Quetzal,OK, so how do the phylogeographical breaks occur then, if some of then aren't attributable to previous geographical barriers?Mark------------------
Occam's razor is not for shaving with.

Quetzal,

quote:

---

Yeah, that's basically the counterargument to punk-eq. However, as I tried to point out above, the actual observations from those few organisms where we DO have nice, fine-grained, long-term series of "begats" in the fossil record (mostly with marine invertebrates, obviously) show that there's evidence for both gradual change (anagenesis) AND stasis/punk-eq. It all depends on the critters. IMO, the finer the grain in the fossil record we're able to come up with, the more weight seems to be loading on the idea that punk-eq really IS simply "faster gradualism". (Q prepares to be drawn and quartered by the dedicated PE types...)

---

It seems that PE has almost zero evidential support. The problem is, in order to be evidence of PE you must be able to show three things. Cladogenesis, a relatively rapid change, & then stasis (or thereabouts). There are almost no examples of this (he says tentatively). Theres plenty of changing tempos of change, plenty of stasis, & even cladogenesis, but none where all three occur together. By contrast, that evolutionary tempo could vary anagenetically, rather than cladogenetically, has rafts of support. It does seem to me that Gould & Eldredge jumped the gun a tad, Mayr, Simpson et al. are better supported than Gould & Eldredge. Don't get me wrong, it seems theoretically sound as far as I can see, small populations, faster fixation of genes etc. But there's precious little to support it, or to be more accurate, precious little to make it stand out against dollops of evidence that the tempo of evolution is unrelated to cladogenesis.
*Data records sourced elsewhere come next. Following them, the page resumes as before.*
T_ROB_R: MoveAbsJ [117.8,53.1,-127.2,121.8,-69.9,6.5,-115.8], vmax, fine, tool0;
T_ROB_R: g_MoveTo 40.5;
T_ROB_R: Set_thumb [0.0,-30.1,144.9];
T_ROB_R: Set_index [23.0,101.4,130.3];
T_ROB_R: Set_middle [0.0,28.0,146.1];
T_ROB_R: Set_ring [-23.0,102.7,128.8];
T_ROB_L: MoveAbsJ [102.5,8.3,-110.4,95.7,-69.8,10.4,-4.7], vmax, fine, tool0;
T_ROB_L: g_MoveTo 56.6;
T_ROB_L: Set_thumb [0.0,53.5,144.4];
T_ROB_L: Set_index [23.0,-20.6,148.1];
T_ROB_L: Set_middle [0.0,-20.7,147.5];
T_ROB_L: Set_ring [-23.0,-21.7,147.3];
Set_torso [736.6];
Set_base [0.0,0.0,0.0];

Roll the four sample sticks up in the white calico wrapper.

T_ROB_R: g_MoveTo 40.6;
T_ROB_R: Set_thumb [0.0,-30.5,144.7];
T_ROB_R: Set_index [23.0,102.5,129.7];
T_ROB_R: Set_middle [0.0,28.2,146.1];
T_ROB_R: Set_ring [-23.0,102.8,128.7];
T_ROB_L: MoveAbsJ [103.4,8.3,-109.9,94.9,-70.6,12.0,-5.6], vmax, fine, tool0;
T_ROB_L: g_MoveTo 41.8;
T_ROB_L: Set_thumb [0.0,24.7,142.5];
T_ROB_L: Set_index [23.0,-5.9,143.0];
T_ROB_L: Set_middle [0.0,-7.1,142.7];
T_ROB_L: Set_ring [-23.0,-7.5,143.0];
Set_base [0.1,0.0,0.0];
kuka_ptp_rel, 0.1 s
Furthermore, there's plenty of examples of morphologically identical (or nearly so), but sexually isolated populations, which seems to, if not refute, at least be unexpected by PE.Mark------------------
Occam's razor is not for shaving with.

IS it just that punk-eq and gradualism are both missing
the mark ... kind of suggesting that what has actually happened
is that evolutionary rates vary over time,species,geography,etc.
in such a baffling way that we don't really get it yet.The evidence points to evolution, but the exact step-by-step
link that creationists want to see just doesn't exist in the
first place.

Peter,

quote:

---

The evidence points to evolution, but the exact step-by-step
link that creationists want to see just doesn't exist in the
first place.

---

Where they can all, ALL, of course, show there geneaology back to Adam & Eve. Double standards.Mark------------------
Occam's razor is not for shaving with.

I probably wasn't clear. The default view, well-supported by innumerable genetic and population studies dating back to the 1930's and 40's with Dobzhansky and Muller, is that geographic separation - allopatry - is the key ingredient in the development of phylogeographic breaks (speciation). However, recently there have been a fair number of articles published that indicate whereas allopatry may still hold in the majority of cases, there are other mechanisms that can produce the same result.For example, the Irwin paper I cited before discusses how individual dispersal distance and low population size in a continuously distribted species can cause such a break. Remember that phylogenetic breaks are judged on mtDNA geneologies. The explanation makes sense when you consider how mtDNA is usually inherited. Look at it this way: two individuals are more likely to be closely related if they are geographically close to each other than if they are widely separated. However, since mtDNA is usually inherited from only one parent (i.e., there is no recombination), the geneology of an individual mtDNA lineage continuously splits. Individuals can belong to either of the two clades, but they cannot be genealogically intermediate. Under extreme conditions of low dispersal, one pair of adjacent sampling locations is likely to have individuals that belong entirely to different mtDNA clades, while other pairs of adjacent locations may have much higher relatedness.In non-continuously distributed species, hybrid genetic incompatibilities can arise in the contact zone between two adjacent populations. In addition, ecological differentiation even in closely spaced populations with low dispersal and pronounced habitat preference can lead to both behavioral and genetic isolation - incipient speciation (see, for example, Korol et al 2000, "Nonrandom mating in Drosophila melanogaster laboratory populations derived from closely adjacent ecologically contrasting slopes at Evolution Canyon", PNAS 97:12637—12642).Reproductive isolation of some type (whether physical geography or other) and time are the only requirements for the creation of even very deep phylogeographic breaks. I hope this answers your question.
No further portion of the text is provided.